The vender from the stall, who had heard what Proxi had said, brightened visibly and began to gesticulate enthusiastically:

“Listen, have you seen these beautiful products? I’m Yatiri and I can offer you the best llama fetuses and the most effective amulets. Look, look… Do you want medicinal herbs? Sticks of Viracocha? Coca leaves? I can assure you: There are none better in the whole market.”

“You are Yatiri?” Proxi asked, with an ingenuous expression.

“Of course, miss! This is the Witches’ Market, is it not? All of us here are Yatiri.”

“I think we should get a few tourist guide books on Bolivia,” Jabba whispered in my ear.
“Either we’re more lost than an octopus in a parking garage, or something here smells suspicious.”

“We’re not here as tourists,” I replied, rubbing my icy nose. “We’re here to go inside the secret chamber of Lakaqullu.”

While I spoke, I was considering buying a stick of Viracocha from the “Yatiri,” not so much from a desire for research as much as to have a present to take back to my nephew when we returned home. The sticks of Viracocha were sad wooden copies of the staffs the god on the Gate of the Sun held, painted in garish colors and with llama wool tassels hanging from one end. I didn’t do it, because I thought that Ona would throw me down the stairs headfirst if I gave her son the perfect weapon for destroying her house.

“Right. No tourism. But I warn you, we’re making fools of ourselves in the meantime.”
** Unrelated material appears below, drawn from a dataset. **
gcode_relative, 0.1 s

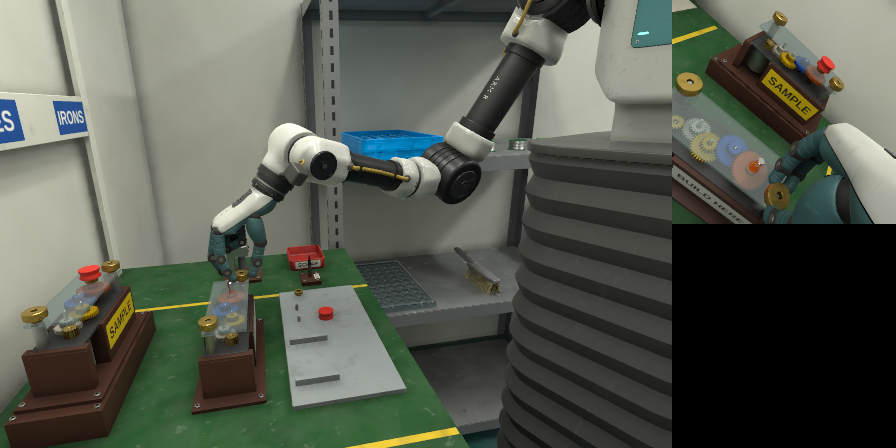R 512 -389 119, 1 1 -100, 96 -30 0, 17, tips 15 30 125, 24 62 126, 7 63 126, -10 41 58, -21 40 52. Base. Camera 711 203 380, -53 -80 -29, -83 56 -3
In a bus terminal, which is what they called the casual stops of the old
movilidades
, or vans for urban transportation, we found a tourist information stand and we got hold of a map of the city and some informative pamphlets, but it didn’t take long for us to realize that the map was quite useless if the streets didn’t have signs with their respective names, and that the pamphlets barely gave information about what we had in front of us, much less anything about something as necessary as a good restaurant to have dinner at. Despite this, in an overview, we found some facts about the Witches’ Market where we seemed to have been, in which the Yatiri, “Aymara name for healers,” according to the pamphlet, sold traditional products for health and luck. So, on the brink of depression, we decided to enjoy walking a little longer through the labyrinth of cobbled alleys with an unmistakable colonial air, packed with elegant buildings and numerous Andean baroque churches full of odd, very pagan, Incan motifs.